Entre os nomes cotados, destaca-se o cardeal filipino Luis Antonio Tagle, apelidado de “papa Francisco asiático” popularmente, pela afinidade ideológica com Bergoglio. Apesar disso, o professor Gerson Moraes ainda avalia que a conjuntura política global pode favorecer um perfil europeu.

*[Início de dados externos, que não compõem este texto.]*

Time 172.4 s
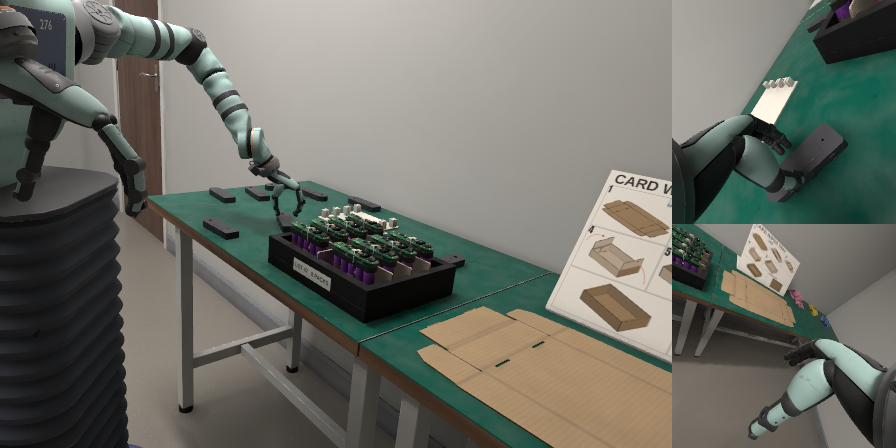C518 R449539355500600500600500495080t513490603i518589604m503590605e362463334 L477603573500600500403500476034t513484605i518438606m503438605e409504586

“A Europa corre o risco hoje de ficar emparedada entre os interesses de superpotências: os interesses da China, de Trump, e de um Putin com amplos poderes”, pontua o historiador à BBC. “A escolha de um papa europeu, com bom trânsito e com uma cabeça arejada, não me surpreenderia nem um pouco nesse momento. Porque, antes de mais nada, é uma escolha espiritual, mas é também uma escolha política, sem sombra de dúvida”.
Avanço ou recuo?
Analistas ponderam que, após um papa progressista como Francisco, é possível que a Igreja escolha um líder mais conservador. “A Igreja é como o mar, às vezes avança, às vezes recua”, afirmou Moraes. A previsão é que, de qualquer maneira, o próximo pontificado adote uma postura mais cautelosa diante das tensões geopolíticas e internas. Ainda assim, há esperança de continuidade. O professor Gerson Moraes conclui que “nós tivemos um papa latino-americano, que deu um recado para o mundo, que foi uma forma de resistência ao poder da extrema direita. E aí, diante dessa situação toda, a gente espera que a Igreja continue com essas mudanças”
Uma herança viva
Francisco será lembrado por seu embate pacífico, espiritualidade ativa e posicionamento firme em tempos de instabilidade mundial. Em um mundo dividido por discursos de ódio e exclusão, o pontífice argentino deixa um legado espiritual, político e moral que continuará ressoando para além dos muros do Vaticano — e que influenciará diretamente os rumos da próxima liderança da Igreja Católica.